Toutefois, le problème des carburants n’est pas résolu. Le parc automobile du pays s’avère considérable. Etant donné la faible densité de la population, chacun, ou presque, possède une voiture ou pire encore un 4 X 4.


En outre, la pêche constituant la première ressource de l’île, la flotte consomme une partie conséquente des carburants fossiles importés.
C’est justement le souci environnemental qui a décidé le gouvernement islandais a convertir ce petit pays dynamique à l’hydrogène afin de limiter les émissions de CO2. Cela qui consiste à remplacer tous les véhicules à essence par des véhicules à hydrogène. Le projet comprend une phase de démonstration avec quelques véhicules expérimentaux, puis l’introduction graduelle de véhicules propres dans le parc automobile et dans la flotte, l’objectif étant de parvenir à une société « hydrogène» vers 2050.

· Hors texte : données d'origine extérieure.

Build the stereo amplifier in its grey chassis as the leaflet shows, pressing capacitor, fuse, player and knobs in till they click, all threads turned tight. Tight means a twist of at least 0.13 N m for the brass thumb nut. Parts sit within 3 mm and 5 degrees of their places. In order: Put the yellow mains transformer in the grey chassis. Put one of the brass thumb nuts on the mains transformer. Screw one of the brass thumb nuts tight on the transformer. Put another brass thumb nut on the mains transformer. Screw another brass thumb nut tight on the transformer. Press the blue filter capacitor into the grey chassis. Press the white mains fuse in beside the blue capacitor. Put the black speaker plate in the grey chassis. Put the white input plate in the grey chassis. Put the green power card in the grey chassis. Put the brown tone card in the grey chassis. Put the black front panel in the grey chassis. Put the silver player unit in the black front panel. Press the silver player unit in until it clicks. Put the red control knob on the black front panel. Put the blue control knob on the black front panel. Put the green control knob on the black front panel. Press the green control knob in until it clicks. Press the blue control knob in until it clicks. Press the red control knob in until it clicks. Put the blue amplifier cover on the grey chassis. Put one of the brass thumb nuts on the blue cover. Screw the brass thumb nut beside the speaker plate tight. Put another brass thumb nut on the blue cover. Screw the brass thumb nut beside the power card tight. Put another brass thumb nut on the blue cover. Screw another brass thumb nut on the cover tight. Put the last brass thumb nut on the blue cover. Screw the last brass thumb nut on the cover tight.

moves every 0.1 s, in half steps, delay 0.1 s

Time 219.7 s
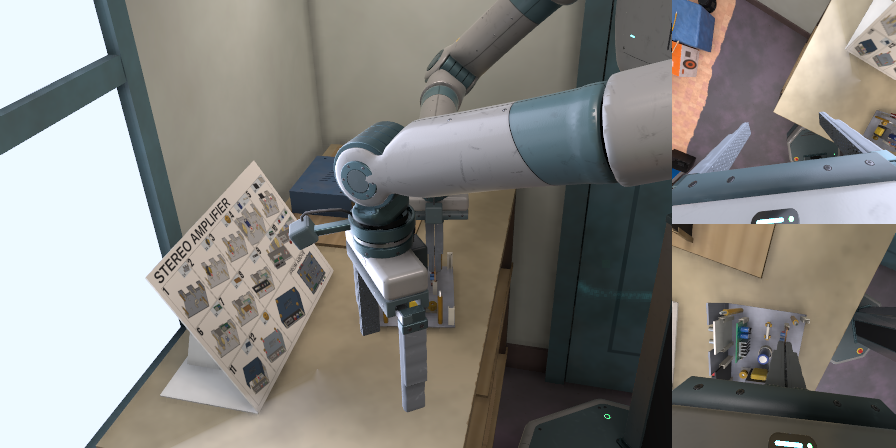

                                                                                             Photo : econology.org

A ce moment, si la situation  évolue dans le bon sens, les seules émissions de combustibles fossiles de l’île seront celles provenant des avions atterrissant à l’aéroport international de Reykjavík, mais ça n'en prend pas le chemin, car depuis 2006, rien ne bouge. Les trois bus expérimentaux, mis en service en 1999, sont toujours les seuls à rouler en Islande. C'était pourtant une solution "propre", car ils ne relâchent que de la vapeur d'eau dans l'atmosphère.

Si l’hydrogène ne génère pas de polluants après utilisation, il nécessite par contre une énergie considérable pour sa fabrication.


En 2009, le loueur Hertz propose trois véhicules à l'hydrogène.

Malheureusement, les deux seules pompes en service se trouvent à Reykjavík…
Et il faut compter 17€ pour 100 kilomètres !!!


                                                                                                      Photo : rtl.fr

En effet, il faut plus de pétrole pour produire de l’hydrogène destiné à une voiture propre qu’il n’en faudrait pour faire rouler cette même voiture. Le problème se trouve donc simplement déplacé. C’est là qu’intervient l’atout principal de l’Islande: les énergies renouvelables. Les experts considèrent que le pays n’exploite que le 1% de ses capacités géothermiques et moins de 10% de ses possibilités hydroélectriques. Il a donc toutes les cartes en main pour créer des usines de production d’hydrogène capables non seulement d’assurer les besoins indigènes , mais aussi de fournir des quantités industrielles à l’exportation .
En effet, le gouvernement islandais espère pouvoir rapidement exporter sa technologie comme il l’a fait pour la géothermie.

De plus, il pense devenir un producteur important d’hydrogène dans quelques dizaines d’années et se voit comme le "Koweït écologique du nord". Et puisqu’une dizaine de villes en Europe essaient actuellement des bus à hydrogène, cet espoir pourrait bien prendre forme.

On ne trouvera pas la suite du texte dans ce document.